The rise-phase count rate I(t) (in units of DN s⁻¹), after subtracting pre-flare emission, can be fitted to a half-Gaussian,

$$\begin{eqnarray*} &&I(t) = I_0 {\rm exp} \left[\frac{-(t - t_0)^2}{2\tau ^2}\right], (t < t_0), \end{eqnarray*}$$

where I₀ is the peak count rate, t₀ is the peak time, and τ is the characteristic rise time. Alternatively, the same light curve could be fitted to a linear function

$$\begin{eqnarray*} &&I(t) = I_0\left(1 + \frac{t - t_0}{\tau } \right), (t_0 - \tau < t < t_0), \end{eqnarray*}$$

where τ is the rise time from the pre-flare to the peak. Fits of both kinds to the observed light curve are shown in Figure 2 by gray lines. The panel on the right shows histograms of the rise times from fits to all the flaring pixels. This shows that the majority of flaring pixels rise over a time less than 10 minutes regardless of which method is used to quantify it.

Since the lower atmosphere (transition region and chromosphere) responds to impulsive energy deposit very efficiently on timescales of less than 1 s (Fisher et al. 1985; Canfield & Gayley 1987), we consider that the rise of the UV emission reflects a single energy release episode lasting for a few minutes in the flux tube (or a bunch of finer flux tubes) rooted at the pixel.
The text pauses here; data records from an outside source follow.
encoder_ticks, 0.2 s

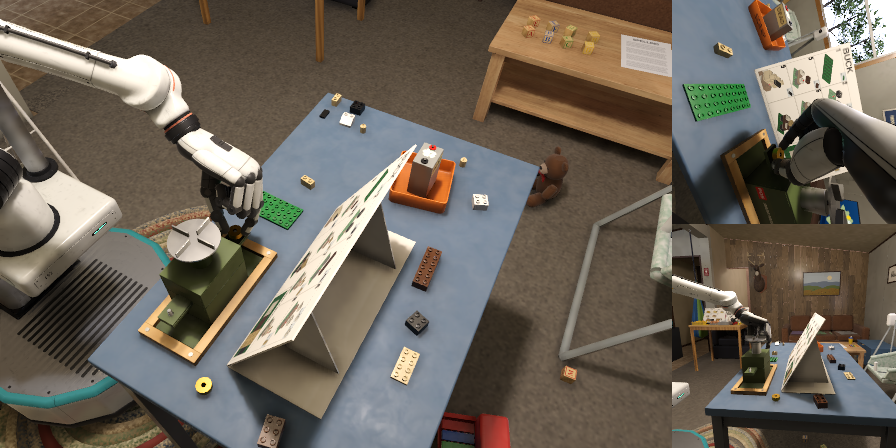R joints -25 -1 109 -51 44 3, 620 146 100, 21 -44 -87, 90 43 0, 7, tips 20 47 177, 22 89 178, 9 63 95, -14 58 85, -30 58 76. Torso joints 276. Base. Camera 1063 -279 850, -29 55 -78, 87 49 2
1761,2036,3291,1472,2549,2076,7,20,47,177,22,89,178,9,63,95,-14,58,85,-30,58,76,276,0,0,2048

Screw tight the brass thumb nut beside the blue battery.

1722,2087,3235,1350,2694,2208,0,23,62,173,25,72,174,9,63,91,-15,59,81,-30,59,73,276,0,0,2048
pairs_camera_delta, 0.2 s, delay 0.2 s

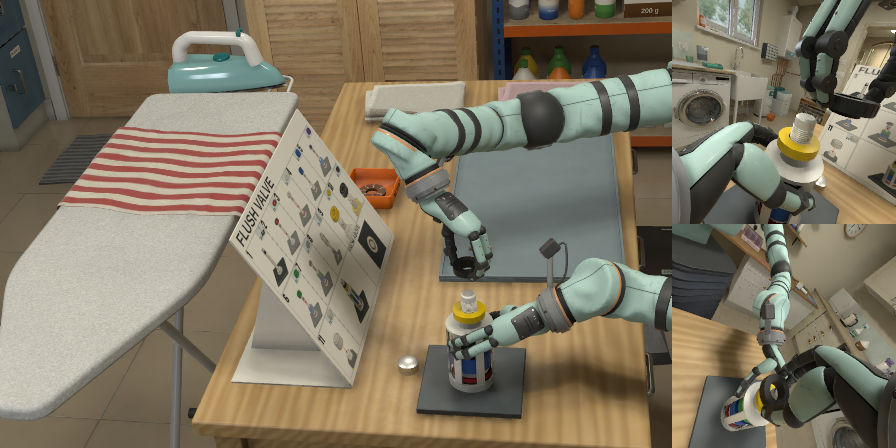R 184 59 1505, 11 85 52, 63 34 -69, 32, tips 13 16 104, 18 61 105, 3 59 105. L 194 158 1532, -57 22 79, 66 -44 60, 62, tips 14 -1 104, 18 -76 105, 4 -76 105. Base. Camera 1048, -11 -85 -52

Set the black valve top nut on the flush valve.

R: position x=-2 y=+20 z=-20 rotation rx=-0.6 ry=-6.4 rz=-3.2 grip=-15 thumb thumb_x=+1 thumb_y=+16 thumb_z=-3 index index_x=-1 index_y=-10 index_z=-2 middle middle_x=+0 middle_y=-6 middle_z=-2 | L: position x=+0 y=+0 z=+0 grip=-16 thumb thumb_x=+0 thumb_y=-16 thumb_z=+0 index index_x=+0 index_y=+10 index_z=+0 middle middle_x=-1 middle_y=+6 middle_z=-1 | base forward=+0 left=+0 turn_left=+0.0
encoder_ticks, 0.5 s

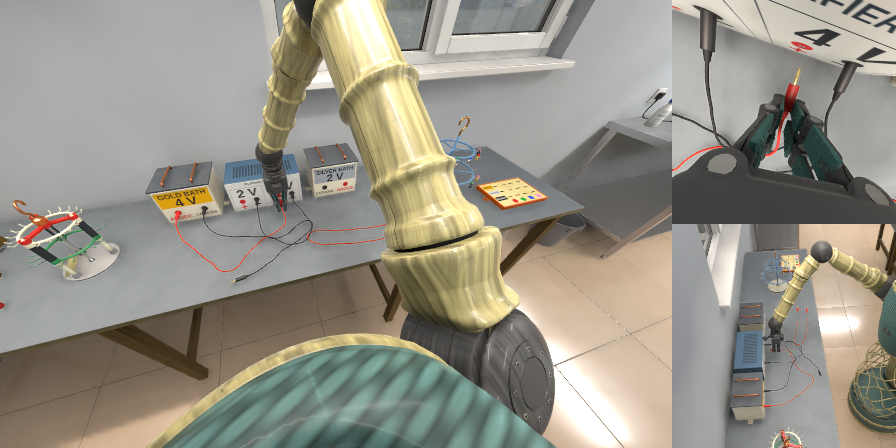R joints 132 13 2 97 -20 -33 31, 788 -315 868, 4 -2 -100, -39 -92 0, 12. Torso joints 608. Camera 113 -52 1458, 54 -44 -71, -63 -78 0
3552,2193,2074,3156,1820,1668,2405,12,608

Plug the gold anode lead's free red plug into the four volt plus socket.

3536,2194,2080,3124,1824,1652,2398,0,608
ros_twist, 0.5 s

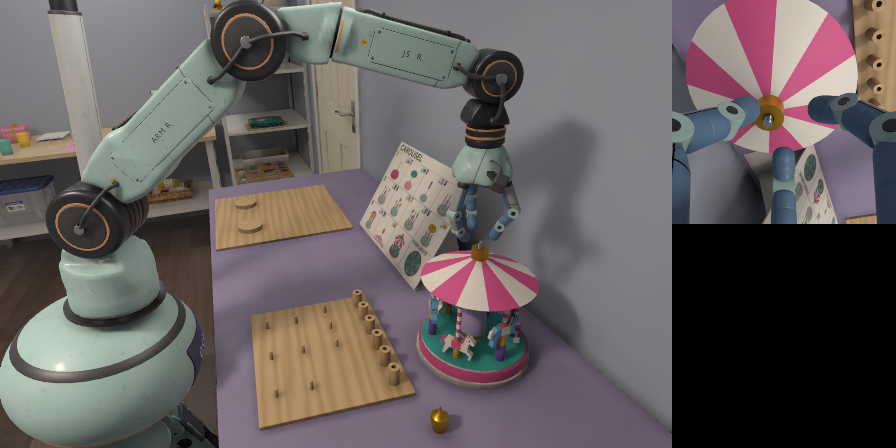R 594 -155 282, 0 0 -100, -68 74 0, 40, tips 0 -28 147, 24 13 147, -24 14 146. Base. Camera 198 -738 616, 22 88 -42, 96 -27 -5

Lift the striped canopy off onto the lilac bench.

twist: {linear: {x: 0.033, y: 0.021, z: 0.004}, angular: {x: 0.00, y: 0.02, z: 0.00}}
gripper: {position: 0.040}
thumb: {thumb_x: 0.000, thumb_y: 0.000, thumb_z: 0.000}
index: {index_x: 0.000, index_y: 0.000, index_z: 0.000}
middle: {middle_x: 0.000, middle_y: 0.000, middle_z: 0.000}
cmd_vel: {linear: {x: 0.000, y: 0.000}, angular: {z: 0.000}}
On the other hand, the long decay of the UV emission in the 1600 Å is most likely the contribution of C iv, a transition region line formed at 10⁵ K. Previous observations and radiative transfer modeling reveal that the C iv emission during the decay phase reflects the evolution of overlying coronal plasma; C iv is therefore referred to as the coronal pressure gauge (Hawley & Fisher 1992; Griffiths et al. 1998; Hawley et al. 2003).

Analysis of the UV light curves in individual pixels therefore provides quantitative information about the energy release and the subsequent plasma evolution in each coronal flux tube. In particular, we take the start time of the UV brightening as the onset of the reconnection event forming the new flux tube. The rise time of the UV brightness gives the duration of the impulsive energy release in the newly formed tube, and the maximum brightness of the pixel reflects the magnitude of the energy release (or heating rate) in the flux tube; this simply assumes that a brighter pixel is more strongly heated. These observationally measured quantities may be then used to construct heating rates and study subsequent plasma evolution inside flare loops that are formed and heated sequentially during the flare. We propose this as a preliminary, expedient approach to the problem, to be tested in the present experiment. Further discussion of the method will be presented in the last section.

The generally accepted model holds that the time evolution of the coronal loop following reconnection energy release occurs through evaporation and cooling by thermal conduction, radiation, and enthalpy flux (in the decay phase). If this model is correct then the radiative signatures from coronal plasma, SXR and EUV emission, can be predicted directly using the UV emission to infer the initial heating event. We follow this procedure below, solving time-dependent equations for the time evolution of the coronal plasma following an impulsive heating event.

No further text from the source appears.